I'm trying to formulate Axiom of Choice in terms of $P(\prod_{i \in I}{X_i})$, but end up with the following questions.
Let $P(X)$ be the power set of $X$.In general, is it correct, or legitimate to write: $P(\prod_{i \in I}{X_i}) = \prod_{i \in I}{P(X_i)}$?
Let $|X|$ be the cardinality of $X$.Is it the case $|P(\prod_{i \in I}{X_i})| \leq \prod_{i \in I}{|P(X_i)|}$?
Note that all the elements in $\mathcal P(\prod X_i)$ are sets of functions, whereas $\prod\mathcal P(X_i)$ is a set of functions whose range is sets.

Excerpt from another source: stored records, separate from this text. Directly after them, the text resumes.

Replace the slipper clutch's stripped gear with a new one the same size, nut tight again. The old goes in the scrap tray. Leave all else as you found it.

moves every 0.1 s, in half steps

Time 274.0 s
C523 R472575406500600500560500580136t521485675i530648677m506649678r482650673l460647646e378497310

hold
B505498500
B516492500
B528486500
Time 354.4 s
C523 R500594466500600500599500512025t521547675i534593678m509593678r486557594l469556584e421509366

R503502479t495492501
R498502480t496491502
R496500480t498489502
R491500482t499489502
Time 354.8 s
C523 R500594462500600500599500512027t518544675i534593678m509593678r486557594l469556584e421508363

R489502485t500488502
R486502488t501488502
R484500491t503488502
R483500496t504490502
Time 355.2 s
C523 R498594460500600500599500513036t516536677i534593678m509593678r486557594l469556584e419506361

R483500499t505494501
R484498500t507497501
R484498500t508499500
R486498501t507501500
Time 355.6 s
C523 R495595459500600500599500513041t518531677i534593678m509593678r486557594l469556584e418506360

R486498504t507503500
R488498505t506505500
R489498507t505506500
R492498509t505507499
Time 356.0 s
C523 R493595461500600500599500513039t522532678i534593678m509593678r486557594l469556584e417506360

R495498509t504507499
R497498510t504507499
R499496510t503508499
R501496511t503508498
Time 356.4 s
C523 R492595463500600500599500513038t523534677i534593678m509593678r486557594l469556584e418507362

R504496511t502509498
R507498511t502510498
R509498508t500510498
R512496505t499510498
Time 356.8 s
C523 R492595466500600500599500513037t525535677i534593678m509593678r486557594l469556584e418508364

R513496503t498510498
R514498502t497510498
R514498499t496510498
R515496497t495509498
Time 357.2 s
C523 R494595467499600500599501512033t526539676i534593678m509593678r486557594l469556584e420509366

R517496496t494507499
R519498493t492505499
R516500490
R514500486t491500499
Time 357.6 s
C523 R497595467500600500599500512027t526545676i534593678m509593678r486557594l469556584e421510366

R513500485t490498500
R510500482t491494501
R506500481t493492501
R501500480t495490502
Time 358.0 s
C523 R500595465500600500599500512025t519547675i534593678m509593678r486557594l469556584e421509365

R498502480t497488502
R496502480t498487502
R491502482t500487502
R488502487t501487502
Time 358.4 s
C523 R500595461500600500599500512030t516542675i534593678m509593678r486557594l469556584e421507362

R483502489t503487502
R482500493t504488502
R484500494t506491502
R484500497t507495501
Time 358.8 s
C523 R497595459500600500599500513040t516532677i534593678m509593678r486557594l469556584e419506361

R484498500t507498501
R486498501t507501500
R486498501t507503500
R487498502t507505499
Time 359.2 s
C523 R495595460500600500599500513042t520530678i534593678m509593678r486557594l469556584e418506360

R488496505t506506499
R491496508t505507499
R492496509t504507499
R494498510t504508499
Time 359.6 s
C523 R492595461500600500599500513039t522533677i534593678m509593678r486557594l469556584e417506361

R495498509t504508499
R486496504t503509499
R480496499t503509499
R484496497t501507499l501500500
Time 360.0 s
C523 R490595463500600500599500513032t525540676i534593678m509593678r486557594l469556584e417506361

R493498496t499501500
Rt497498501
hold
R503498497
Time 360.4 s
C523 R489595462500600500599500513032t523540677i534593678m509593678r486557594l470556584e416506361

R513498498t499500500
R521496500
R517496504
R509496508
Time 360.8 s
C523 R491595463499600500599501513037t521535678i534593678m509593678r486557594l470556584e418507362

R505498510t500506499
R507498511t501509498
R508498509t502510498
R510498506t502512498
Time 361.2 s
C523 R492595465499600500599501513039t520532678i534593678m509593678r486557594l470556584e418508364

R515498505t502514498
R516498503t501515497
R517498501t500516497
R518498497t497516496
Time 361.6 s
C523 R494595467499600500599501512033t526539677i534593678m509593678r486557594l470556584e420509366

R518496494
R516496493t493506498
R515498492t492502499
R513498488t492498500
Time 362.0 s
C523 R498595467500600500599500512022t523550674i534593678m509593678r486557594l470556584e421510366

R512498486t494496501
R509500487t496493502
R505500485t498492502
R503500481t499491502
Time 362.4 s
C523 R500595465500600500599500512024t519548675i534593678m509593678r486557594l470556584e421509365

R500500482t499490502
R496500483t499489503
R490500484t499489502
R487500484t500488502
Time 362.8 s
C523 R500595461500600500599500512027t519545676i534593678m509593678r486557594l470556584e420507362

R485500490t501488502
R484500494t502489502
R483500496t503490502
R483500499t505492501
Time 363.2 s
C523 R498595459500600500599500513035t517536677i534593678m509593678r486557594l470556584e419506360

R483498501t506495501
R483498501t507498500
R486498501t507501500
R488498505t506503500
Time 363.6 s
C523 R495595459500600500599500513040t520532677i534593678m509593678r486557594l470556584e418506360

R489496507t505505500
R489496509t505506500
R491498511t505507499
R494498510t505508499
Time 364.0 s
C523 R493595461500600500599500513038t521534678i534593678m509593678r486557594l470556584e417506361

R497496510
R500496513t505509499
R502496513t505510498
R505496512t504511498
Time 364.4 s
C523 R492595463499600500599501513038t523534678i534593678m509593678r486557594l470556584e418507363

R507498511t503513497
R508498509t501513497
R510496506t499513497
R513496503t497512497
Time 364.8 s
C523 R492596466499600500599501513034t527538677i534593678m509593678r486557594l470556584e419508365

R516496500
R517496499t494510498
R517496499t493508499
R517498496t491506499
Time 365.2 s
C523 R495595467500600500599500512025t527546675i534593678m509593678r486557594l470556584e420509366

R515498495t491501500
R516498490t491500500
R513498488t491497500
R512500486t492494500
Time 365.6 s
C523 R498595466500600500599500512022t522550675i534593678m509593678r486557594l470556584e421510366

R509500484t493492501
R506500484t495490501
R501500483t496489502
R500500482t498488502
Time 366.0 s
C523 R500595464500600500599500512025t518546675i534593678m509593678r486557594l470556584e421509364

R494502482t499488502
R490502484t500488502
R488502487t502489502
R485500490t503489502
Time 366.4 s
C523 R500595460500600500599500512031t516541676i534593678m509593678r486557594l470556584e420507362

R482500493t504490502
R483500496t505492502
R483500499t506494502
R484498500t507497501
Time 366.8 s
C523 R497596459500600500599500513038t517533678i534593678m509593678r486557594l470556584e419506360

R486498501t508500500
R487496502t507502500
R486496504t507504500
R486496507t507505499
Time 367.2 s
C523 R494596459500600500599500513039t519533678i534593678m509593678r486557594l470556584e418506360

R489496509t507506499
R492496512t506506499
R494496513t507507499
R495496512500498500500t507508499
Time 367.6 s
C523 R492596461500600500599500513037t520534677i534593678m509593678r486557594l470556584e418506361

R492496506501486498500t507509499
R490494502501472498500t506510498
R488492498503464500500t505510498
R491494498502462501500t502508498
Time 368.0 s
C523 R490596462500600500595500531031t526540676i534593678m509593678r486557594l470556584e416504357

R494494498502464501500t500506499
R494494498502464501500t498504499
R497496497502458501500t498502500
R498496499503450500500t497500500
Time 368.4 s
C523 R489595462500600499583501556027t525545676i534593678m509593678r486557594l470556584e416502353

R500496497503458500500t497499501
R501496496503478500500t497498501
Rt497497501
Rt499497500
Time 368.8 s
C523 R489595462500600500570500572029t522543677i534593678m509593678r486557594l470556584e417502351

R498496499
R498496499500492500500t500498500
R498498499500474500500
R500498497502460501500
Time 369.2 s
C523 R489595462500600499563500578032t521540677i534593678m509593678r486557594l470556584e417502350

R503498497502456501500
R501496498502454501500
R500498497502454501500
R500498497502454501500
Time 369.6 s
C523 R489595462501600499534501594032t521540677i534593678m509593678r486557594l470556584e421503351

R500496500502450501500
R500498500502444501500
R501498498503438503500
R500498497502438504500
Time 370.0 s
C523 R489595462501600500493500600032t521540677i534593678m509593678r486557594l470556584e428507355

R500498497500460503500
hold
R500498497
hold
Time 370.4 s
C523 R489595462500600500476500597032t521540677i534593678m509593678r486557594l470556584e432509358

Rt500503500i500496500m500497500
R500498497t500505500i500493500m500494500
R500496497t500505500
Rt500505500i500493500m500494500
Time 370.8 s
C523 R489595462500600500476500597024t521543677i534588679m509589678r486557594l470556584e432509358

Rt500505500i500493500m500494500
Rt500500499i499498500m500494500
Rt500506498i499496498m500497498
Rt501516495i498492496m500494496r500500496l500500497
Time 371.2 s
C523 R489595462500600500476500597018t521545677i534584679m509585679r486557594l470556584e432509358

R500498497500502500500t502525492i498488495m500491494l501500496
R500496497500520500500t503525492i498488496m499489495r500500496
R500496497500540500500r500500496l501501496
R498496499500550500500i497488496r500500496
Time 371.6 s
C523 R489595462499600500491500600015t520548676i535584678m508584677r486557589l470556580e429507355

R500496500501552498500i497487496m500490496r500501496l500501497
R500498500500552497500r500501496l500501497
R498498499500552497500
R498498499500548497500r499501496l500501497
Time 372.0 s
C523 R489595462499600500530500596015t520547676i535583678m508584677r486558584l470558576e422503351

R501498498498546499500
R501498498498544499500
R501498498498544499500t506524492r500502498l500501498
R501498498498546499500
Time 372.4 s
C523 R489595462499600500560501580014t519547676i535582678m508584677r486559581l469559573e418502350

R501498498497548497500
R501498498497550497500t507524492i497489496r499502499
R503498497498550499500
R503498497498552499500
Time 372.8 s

So equality never really holds.
In terms of cardinality, Ross already showed the inequality fails for finite sets. However assuming the axiom of choice we can say the following: Denote by $\mathcal P^+(X)$ all the non-empty subsets of $X$, then: $$\left|\prod_{i\in I}\mathcal P^+(X_i)\right|\leq\left|\mathcal P\left(\prod_{i\in I} X_i\right)\right|$$
This is given by the function $\langle A_i\mid i\in I\rangle\mapsto\{g\mid \forall i\in I. g(i)\in A_i\}$ is clearly injective.
The reason we need to consider $\mathcal P^+(X_i)$ is that if the empty set is present in more than one factor the above function is not an injection. Depending on the cardinality of $I$ and the $X_i$'s it might be possible to show there exists an actual injection from the product of the power sets.
Without the axiom of choice, however, things may be different. If $X_i\neq\varnothing$ but $\prod X_i=\varnothing$ then we have $\mathcal P(\prod X_i)=\{\varnothing\}$ whereas $\prod\mathcal P(X_i)$ is never empty because the function $f(i)=X_i$ is in that product (as well in the product $\prod\mathcal P^+(X_i)$).
It is even easy to show that if at least one $X_i$ has two elements then $\prod\mathcal P^+(X_i)$ has more than one element (let alone the product of the full power sets).
It might be nicer, if so, to formulate the axiom of choice as the inequality above about the product of $\mathcal P^+(X_i)$ having an injection into the power set of the product. Although to be fair I'm not sure I see much point to such formulation.